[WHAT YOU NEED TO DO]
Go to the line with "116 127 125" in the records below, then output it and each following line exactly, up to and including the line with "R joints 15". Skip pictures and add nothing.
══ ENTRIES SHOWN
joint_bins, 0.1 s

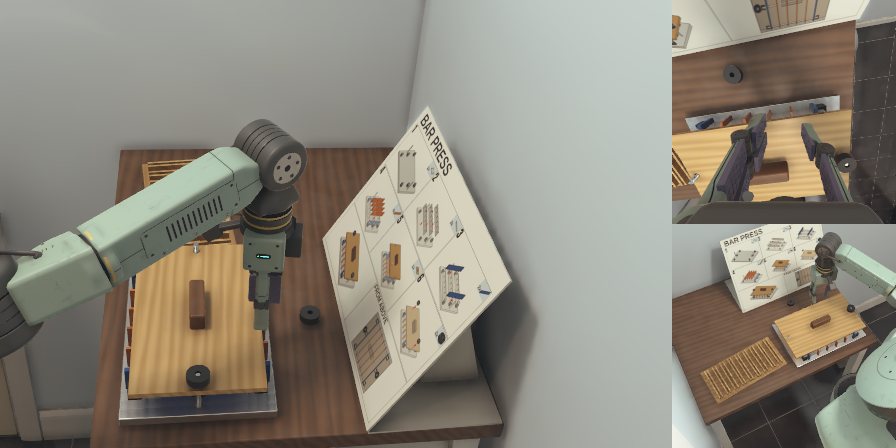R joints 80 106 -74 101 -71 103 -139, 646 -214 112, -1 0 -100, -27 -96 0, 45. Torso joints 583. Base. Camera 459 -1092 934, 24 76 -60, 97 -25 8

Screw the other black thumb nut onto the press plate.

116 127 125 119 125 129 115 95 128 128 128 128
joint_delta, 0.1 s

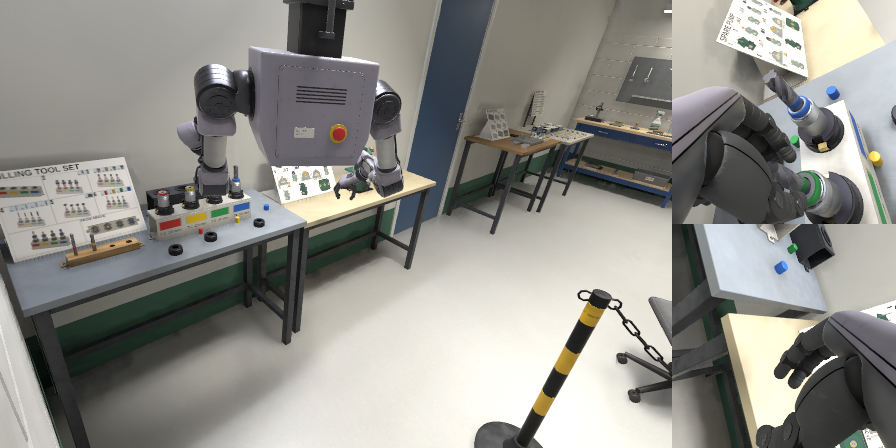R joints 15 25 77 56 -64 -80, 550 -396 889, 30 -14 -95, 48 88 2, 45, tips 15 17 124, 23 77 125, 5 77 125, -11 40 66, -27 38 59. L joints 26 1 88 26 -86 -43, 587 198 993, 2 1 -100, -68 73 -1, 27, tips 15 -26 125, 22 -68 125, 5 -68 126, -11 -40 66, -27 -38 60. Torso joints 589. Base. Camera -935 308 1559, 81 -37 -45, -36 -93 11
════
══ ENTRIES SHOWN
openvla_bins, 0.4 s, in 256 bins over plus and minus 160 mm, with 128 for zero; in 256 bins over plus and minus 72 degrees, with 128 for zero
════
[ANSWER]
116 127 125 119 125 129 115 95 128 128 128 128
joint_delta, 0.1 s

R joints 15 25 77 56 -64 -80, 550 -396 889, 30 -14 -95, 48 88 2, 45, tips 15 17 124, 23 77 125, 5 77 125, -11 40 66, -27 38 59. L joints 26 1 88 26 -86 -43, 587 198 993, 2 1 -100, -68 73 -1, 27, tips 15 -26 125, 22 -68 125, 5 -68 126, -11 -40 66, -27 -38 60. Torso joints 589. Base. Camera -935 308 1559, 81 -37 -45, -36 -93 11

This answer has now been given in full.